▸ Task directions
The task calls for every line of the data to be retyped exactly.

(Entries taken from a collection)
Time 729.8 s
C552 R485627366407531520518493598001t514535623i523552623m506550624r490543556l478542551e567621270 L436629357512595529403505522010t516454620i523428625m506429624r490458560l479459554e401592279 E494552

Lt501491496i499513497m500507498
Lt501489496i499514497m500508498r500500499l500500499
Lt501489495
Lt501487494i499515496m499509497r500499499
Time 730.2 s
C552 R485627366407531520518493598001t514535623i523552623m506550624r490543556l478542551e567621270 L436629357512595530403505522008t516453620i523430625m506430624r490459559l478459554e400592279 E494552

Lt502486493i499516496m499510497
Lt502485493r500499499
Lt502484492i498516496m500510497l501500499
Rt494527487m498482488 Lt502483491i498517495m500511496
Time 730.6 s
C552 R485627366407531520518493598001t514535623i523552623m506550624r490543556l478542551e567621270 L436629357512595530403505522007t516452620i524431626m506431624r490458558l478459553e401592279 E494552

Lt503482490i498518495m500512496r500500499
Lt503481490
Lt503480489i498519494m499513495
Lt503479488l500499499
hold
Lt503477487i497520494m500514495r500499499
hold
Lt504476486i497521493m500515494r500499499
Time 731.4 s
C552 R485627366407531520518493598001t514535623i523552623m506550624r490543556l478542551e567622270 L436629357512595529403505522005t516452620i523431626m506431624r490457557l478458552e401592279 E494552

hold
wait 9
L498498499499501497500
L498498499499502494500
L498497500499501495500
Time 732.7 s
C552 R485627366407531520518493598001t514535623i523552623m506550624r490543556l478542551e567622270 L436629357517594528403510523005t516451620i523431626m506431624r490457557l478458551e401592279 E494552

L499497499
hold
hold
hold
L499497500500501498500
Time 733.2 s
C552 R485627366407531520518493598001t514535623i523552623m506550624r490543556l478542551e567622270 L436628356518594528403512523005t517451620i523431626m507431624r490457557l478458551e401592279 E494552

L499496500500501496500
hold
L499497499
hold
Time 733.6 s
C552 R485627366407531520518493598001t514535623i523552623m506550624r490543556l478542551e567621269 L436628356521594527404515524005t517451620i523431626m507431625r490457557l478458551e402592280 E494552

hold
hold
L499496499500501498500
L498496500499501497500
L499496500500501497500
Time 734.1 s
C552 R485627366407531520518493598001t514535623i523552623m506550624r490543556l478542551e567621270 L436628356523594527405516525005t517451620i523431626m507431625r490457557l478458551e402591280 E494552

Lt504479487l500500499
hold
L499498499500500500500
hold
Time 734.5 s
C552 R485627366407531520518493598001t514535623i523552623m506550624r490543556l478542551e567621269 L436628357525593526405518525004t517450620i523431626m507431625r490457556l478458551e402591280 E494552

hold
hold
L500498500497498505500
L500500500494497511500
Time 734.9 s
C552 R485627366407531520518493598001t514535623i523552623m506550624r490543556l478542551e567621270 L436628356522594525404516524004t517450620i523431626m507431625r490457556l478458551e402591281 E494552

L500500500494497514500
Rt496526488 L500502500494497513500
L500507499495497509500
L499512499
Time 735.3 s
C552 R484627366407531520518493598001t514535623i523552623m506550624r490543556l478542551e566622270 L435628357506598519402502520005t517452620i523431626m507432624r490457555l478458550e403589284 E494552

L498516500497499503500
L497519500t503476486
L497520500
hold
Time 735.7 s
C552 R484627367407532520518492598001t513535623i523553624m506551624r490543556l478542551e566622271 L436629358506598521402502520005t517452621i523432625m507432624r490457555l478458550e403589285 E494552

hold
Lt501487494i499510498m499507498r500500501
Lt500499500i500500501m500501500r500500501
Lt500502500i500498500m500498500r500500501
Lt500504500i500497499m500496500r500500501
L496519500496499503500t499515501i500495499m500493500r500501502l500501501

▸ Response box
Time 729.8 s
C552 R485627366407531520518493598001t514535623i523552623m506550624r490543556l478542551e567621270 L436629357512595529403505522010t516454620i523428625m506429624r490458560l479459554e401592279 E494552

Lt501491496i499513497m500507498
Lt501489496i499514497m500508498r500500499l500500499
Lt501489495
Lt501487494i499515496m499509497r500499499
Time 730.2 s
C552 R485627366407531520518493598001t514535623i523552623m506550624r490543556l478542551e567621270 L436629357512595530403505522008t516453620i523430625m506430624r490459559l478459554e400592279 E494552

Lt502486493i499516496m499510497
Lt502485493r500499499
Lt502484492i498516496m500510497l501500499
Rt494527487m498482488 Lt502483491i498517495m500511496
Time 730.6 s
C552 R485627366407531520518493598001t514535623i523552623m506550624r490543556l478542551e567621270 L436629357512595530403505522007t516452620i524431626m506431624r490458558l478459553e401592279 E494552

Lt503482490i498518495m500512496r500500499
Lt503481490
Lt503480489i498519494m499513495
Lt503479488l500499499
hold
Lt503477487i497520494m500514495r500499499
hold
Lt504476486i497521493m500515494r500499499
Time 731.4 s
C552 R485627366407531520518493598001t514535623i523552623m506550624r490543556l478542551e567622270 L436629357512595529403505522005t516452620i523431626m506431624r490457557l478458552e401592279 E494552

hold
wait 9
L498498499499501497500
L498498499499502494500
L498497500499501495500
Time 732.7 s
C552 R485627366407531520518493598001t514535623i523552623m506550624r490543556l478542551e567622270 L436629357517594528403510523005t516451620i523431626m506431624r490457557l478458551e401592279 E494552

L499497499
hold
hold
hold
L499497500500501498500
Time 733.2 s
C552 R485627366407531520518493598001t514535623i523552623m506550624r490543556l478542551e567622270 L436628356518594528403512523005t517451620i523431626m507431624r490457557l478458551e401592279 E494552

L499496500500501496500
hold
L499497499
hold
Time 733.6 s
C552 R485627366407531520518493598001t514535623i523552623m506550624r490543556l478542551e567621269 L436628356521594527404515524005t517451620i523431626m507431625r490457557l478458551e402592280 E494552

hold
hold
L499496499500501498500
L498496500499501497500
L499496500500501497500
Time 734.1 s
C552 R485627366407531520518493598001t514535623i523552623m506550624r490543556l478542551e567621270 L436628356523594527405516525005t517451620i523431626m507431625r490457557l478458551e402591280 E494552

Lt504479487l500500499
hold
L499498499500500500500
hold
Time 734.5 s
C552 R485627366407531520518493598001t514535623i523552623m506550624r490543556l478542551e567621269 L436628357525593526405518525004t517450620i523431626m507431625r490457556l478458551e402591280 E494552

hold
hold
L500498500497498505500
L500500500494497511500
Time 734.9 s
C552 R485627366407531520518493598001t514535623i523552623m506550624r490543556l478542551e567621270 L436628356522594525404516524004t517450620i523431626m507431625r490457556l478458551e402591281 E494552

L500500500494497514500
Rt496526488 L500502500494497513500
L500507499495497509500
L499512499
Time 735.3 s
C552 R484627366407531520518493598001t514535623i523552623m506550624r490543556l478542551e566622270 L435628357506598519402502520005t517452620i523431626m507432624r490457555l478458550e403589284 E494552

L498516500497499503500
L497519500t503476486
L497520500
hold
Time 735.7 s
C552 R484627367407532520518492598001t513535623i523553624m506551624r490543556l478542551e566622271 L436629358506598521402502520005t517452621i523432625m507432624r490457555l478458550e403589285 E494552

hold
Lt501487494i499510498m499507498r500500501
Lt500499500i500500501m500501500r500500501
Lt500502500i500498500m500498500r500500501
Lt500504500i500497499m500496500r500500501
L496519500496499503500t499515501i500495499m500493500r500501502l500501501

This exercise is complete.